I can see how it could be provided by Ivip.

Mobility between provider networks (eg. operators of different radio
networks) could add tens or hundreds of billions of dollars of value
to the Net and IP-centric cellphones, by enabling each one to have
its own micronet / EID, no matter where it is in the world.

To do this, you need fast push of some kind, and since push to every
ITR in the world (NERD) doesn't scale to these cellphone scenarios,
the only scalable approach seems to be hybrid push-pull like APT or
Ivip.  However APT currently does slow push via flooding the mapping
data around the world in a new BGP instance.  That leaves Ivip or
some other fast hybrid push-pull system.

Without mobility, I could imagine that maybe, one day, we might have
10^7 end-users who want number portability (I know people wince at
this term, but that is what people quite reasonably want and
arguably need) for their home and business networks.  Maybe 10^8 if
it became the common way of running a business to have at least one
IPv4 address which was genuinely stable, or with IPv6, a /64.

But without mobility for laptops/cellphones/video-players (whatever
these things develop into), how could the 10^9 or 10^10 figures be
credible?

In short, ALT or TRRP could handle unlimited numbers of EIDs, but
since they can't provide mobility, the demand will never be more
than a few tens of millions.

A few tens of millions of relatively static mapping information is
easy for NERD or APT to handle, so the primary (only?) argument for
ALT or TRRP goes away.  NERD or APT are better because the don't
delay any initial packets.

But NERD can be improved by allowing some ITRs to be caching ITRs,
querying a local query server wherever there is a full push ITR.  I
suggested this series of improvements on 22 January:

  ALT + NERD is inelegant & inefficient, compared to APT or Ivip
  http://psg.com/lists/rrg/2008/msg00176.html

No-one ever debated my argument in detail.

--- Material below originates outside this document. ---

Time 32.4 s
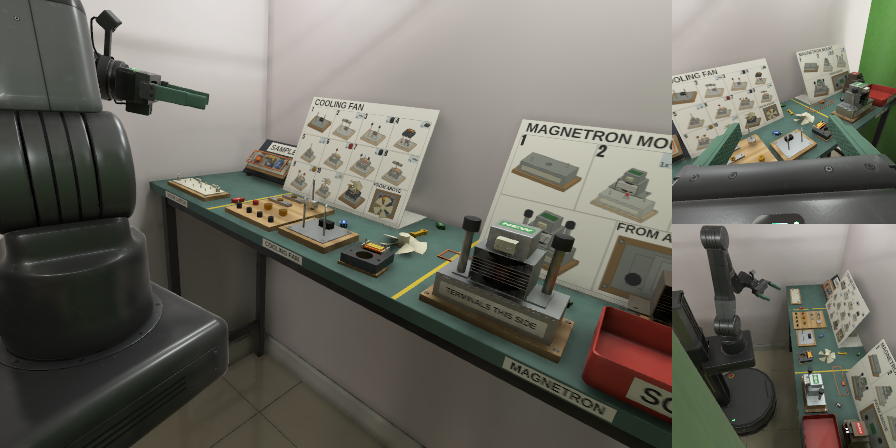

The first step of upgrading NERD makes it a hybrid push-pull system
like APT or Ivip.  Then we make it fast push rather than slow, which
enables the mapping data to be a single IP address, and removes the
reachability and multihoming service restoration decision functions
from the ITRs . . . and the system can support mobility and looks a
lot more like Ivip.

While a hybrid push-pull system can scale larger than a pure push
system, neither system copes well with end-users changing their
mapping very frequently, *unless* they have to pay a small fee for
each change.  That fee will naturally be set by market forces so it
pays for as much of the push network as needs to be paid for by the
end-users (ISPs will pay for the final stages as they run their own
Replicators to fan the mapping data around inside their networks).

Then, the more efficient the global push system, the lower the
prices and the more end-users will want to have micronets - and the
more they will be happy to change their mapping.

The physical mobility of cellphones is an immensely valuable thing.

Perhaps it is an anomaly in Australia, but the cost of making a
cell-phone typically exceeds the rate at which people can earn money
before tax.  (There are many freebie and discount plans, but many
folks need ordinary plans in which they are charged a cent a second.
 That is USD$33 an hour.)

I reckon a global fast push system can be largely funded by a fee
per update which in practical terms in general physically mobile use
is a lot cheaper than what people are paying for cell-phone calls today.